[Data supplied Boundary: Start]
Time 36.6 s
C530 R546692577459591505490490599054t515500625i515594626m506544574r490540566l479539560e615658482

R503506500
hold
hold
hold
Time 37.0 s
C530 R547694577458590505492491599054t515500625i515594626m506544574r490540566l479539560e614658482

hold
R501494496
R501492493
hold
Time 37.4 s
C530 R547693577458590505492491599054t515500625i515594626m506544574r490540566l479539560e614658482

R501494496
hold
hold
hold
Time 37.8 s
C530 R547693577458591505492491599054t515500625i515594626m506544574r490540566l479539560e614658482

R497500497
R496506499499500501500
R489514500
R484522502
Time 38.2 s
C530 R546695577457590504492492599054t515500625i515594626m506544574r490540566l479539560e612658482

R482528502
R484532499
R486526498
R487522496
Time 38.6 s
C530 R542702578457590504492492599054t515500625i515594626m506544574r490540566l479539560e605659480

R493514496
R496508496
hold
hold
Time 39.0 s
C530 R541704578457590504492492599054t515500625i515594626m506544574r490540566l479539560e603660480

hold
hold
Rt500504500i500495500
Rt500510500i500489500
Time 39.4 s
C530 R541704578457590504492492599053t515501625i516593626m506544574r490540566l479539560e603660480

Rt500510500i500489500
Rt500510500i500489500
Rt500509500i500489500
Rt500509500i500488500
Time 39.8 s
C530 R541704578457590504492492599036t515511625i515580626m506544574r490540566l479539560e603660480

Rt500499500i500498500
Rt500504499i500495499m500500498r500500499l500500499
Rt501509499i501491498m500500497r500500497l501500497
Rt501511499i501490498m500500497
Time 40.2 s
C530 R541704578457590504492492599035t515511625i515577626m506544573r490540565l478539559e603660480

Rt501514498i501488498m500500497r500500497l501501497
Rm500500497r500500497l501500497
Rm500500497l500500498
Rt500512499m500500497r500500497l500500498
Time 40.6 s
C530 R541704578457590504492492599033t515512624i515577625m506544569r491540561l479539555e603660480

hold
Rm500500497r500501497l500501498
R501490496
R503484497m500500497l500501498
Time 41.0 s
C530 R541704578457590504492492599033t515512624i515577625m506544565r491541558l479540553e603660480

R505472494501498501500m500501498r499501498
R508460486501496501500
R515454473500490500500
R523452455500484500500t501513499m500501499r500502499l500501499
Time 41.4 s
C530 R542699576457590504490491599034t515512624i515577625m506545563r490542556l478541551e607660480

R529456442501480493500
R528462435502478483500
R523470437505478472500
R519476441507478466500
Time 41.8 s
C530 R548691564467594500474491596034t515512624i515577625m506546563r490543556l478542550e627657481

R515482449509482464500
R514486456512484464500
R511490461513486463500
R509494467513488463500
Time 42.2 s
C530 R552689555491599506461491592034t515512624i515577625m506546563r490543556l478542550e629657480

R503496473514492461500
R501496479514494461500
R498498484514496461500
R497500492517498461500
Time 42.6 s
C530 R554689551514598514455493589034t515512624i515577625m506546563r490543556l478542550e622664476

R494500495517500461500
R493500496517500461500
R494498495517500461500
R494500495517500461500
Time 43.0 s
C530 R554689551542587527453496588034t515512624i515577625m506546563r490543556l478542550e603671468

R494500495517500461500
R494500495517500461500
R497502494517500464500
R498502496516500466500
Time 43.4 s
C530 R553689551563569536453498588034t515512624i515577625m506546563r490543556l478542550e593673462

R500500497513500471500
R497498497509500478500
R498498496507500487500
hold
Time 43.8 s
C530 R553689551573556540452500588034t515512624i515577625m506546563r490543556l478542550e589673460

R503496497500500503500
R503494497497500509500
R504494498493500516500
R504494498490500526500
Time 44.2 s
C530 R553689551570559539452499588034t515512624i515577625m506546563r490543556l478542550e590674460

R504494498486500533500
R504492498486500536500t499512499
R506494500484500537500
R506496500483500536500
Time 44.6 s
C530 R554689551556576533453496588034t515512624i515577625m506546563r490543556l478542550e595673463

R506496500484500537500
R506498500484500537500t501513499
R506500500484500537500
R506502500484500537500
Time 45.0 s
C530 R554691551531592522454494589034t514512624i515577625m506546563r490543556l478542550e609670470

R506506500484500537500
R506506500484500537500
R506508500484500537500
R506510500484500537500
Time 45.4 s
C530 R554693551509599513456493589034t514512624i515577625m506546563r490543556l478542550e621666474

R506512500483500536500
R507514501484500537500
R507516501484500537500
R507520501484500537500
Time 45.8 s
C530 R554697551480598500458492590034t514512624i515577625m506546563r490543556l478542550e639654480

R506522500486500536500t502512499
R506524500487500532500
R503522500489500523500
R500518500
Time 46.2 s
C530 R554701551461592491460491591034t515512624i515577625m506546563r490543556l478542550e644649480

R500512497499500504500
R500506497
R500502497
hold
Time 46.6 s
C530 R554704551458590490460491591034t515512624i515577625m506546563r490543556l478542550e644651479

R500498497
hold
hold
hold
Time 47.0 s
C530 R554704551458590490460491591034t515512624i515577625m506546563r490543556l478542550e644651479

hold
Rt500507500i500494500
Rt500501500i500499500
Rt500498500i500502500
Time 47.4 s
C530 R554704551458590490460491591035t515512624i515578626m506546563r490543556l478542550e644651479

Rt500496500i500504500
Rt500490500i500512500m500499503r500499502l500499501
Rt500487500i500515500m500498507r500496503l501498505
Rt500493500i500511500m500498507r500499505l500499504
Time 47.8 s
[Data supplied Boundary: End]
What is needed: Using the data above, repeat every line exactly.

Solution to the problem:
Time 36.6 s
C530 R546692577459591505490490599054t515500625i515594626m506544574r490540566l479539560e615658482

R503506500
hold
hold
hold
Time 37.0 s
C530 R547694577458590505492491599054t515500625i515594626m506544574r490540566l479539560e614658482

hold
R501494496
R501492493
hold
Time 37.4 s
C530 R547693577458590505492491599054t515500625i515594626m506544574r490540566l479539560e614658482

R501494496
hold
hold
hold
Time 37.8 s
C530 R547693577458591505492491599054t515500625i515594626m506544574r490540566l479539560e614658482

R497500497
R496506499499500501500
R489514500
R484522502
Time 38.2 s
C530 R546695577457590504492492599054t515500625i515594626m506544574r490540566l479539560e612658482

R482528502
R484532499
R486526498
R487522496
Time 38.6 s
C530 R542702578457590504492492599054t515500625i515594626m506544574r490540566l479539560e605659480

R493514496
R496508496
hold
hold
Time 39.0 s
C530 R541704578457590504492492599054t515500625i515594626m506544574r490540566l479539560e603660480

hold
hold
Rt500504500i500495500
Rt500510500i500489500
Time 39.4 s
C530 R541704578457590504492492599053t515501625i516593626m506544574r490540566l479539560e603660480

Rt500510500i500489500
Rt500510500i500489500
Rt500509500i500489500
Rt500509500i500488500
Time 39.8 s
C530 R541704578457590504492492599036t515511625i515580626m506544574r490540566l479539560e603660480

Rt500499500i500498500
Rt500504499i500495499m500500498r500500499l500500499
Rt501509499i501491498m500500497r500500497l501500497
Rt501511499i501490498m500500497
Time 40.2 s
C530 R541704578457590504492492599035t515511625i515577626m506544573r490540565l478539559e603660480

Rt501514498i501488498m500500497r500500497l501501497
Rm500500497r500500497l501500497
Rm500500497l500500498
Rt500512499m500500497r500500497l500500498
Time 40.6 s
C530 R541704578457590504492492599033t515512624i515577625m506544569r491540561l479539555e603660480

hold
Rm500500497r500501497l500501498
R501490496
R503484497m500500497l500501498
Time 41.0 s
C530 R541704578457590504492492599033t515512624i515577625m506544565r491541558l479540553e603660480

R505472494501498501500m500501498r499501498
R508460486501496501500
R515454473500490500500
R523452455500484500500t501513499m500501499r500502499l500501499
Time 41.4 s
C530 R542699576457590504490491599034t515512624i515577625m506545563r490542556l478541551e607660480

R529456442501480493500
R528462435502478483500
R523470437505478472500
R519476441507478466500
Time 41.8 s
C530 R548691564467594500474491596034t515512624i515577625m506546563r490543556l478542550e627657481

R515482449509482464500
R514486456512484464500
R511490461513486463500
R509494467513488463500
Time 42.2 s
C530 R552689555491599506461491592034t515512624i515577625m506546563r490543556l478542550e629657480

R503496473514492461500
R501496479514494461500
R498498484514496461500
R497500492517498461500
Time 42.6 s
C530 R554689551514598514455493589034t515512624i515577625m506546563r490543556l478542550e622664476

R494500495517500461500
R493500496517500461500
R494498495517500461500
R494500495517500461500
Time 43.0 s
C530 R554689551542587527453496588034t515512624i515577625m506546563r490543556l478542550e603671468

R494500495517500461500
R494500495517500461500
R497502494517500464500
R498502496516500466500
Time 43.4 s
C530 R553689551563569536453498588034t515512624i515577625m506546563r490543556l478542550e593673462

R500500497513500471500
R497498497509500478500
R498498496507500487500
hold
Time 43.8 s
C530 R553689551573556540452500588034t515512624i515577625m506546563r490543556l478542550e589673460

R503496497500500503500
R503494497497500509500
R504494498493500516500
R504494498490500526500
Time 44.2 s
C530 R553689551570559539452499588034t515512624i515577625m506546563r490543556l478542550e590674460

R504494498486500533500
R504492498486500536500t499512499
R506494500484500537500
R506496500483500536500
Time 44.6 s
C530 R554689551556576533453496588034t515512624i515577625m506546563r490543556l478542550e595673463

R506496500484500537500
R506498500484500537500t501513499
R506500500484500537500
R506502500484500537500
Time 45.0 s
C530 R554691551531592522454494589034t514512624i515577625m506546563r490543556l478542550e609670470

R506506500484500537500
R506506500484500537500
R506508500484500537500
R506510500484500537500
Time 45.4 s
C530 R554693551509599513456493589034t514512624i515577625m506546563r490543556l478542550e621666474

R506512500483500536500
R507514501484500537500
R507516501484500537500
R507520501484500537500
Time 45.8 s
C530 R554697551480598500458492590034t514512624i515577625m506546563r490543556l478542550e639654480

R506522500486500536500t502512499
R506524500487500532500
R503522500489500523500
R500518500
Time 46.2 s
C530 R554701551461592491460491591034t515512624i515577625m506546563r490543556l478542550e644649480

R500512497499500504500
R500506497
R500502497
hold
Time 46.6 s
C530 R554704551458590490460491591034t515512624i515577625m506546563r490543556l478542550e644651479

R500498497
hold
hold
hold
Time 47.0 s
C530 R554704551458590490460491591034t515512624i515577625m506546563r490543556l478542550e644651479

hold
Rt500507500i500494500
Rt500501500i500499500
Rt500498500i500502500
Time 47.4 s
C530 R554704551458590490460491591035t515512624i515578626m506546563r490543556l478542550e644651479

Rt500496500i500504500
Rt500490500i500512500m500499503r500499502l500499501
Rt500487500i500515500m500498507r500496503l501498505
Rt500493500i500511500m500498507r500499505l500499504
Time 47.8 s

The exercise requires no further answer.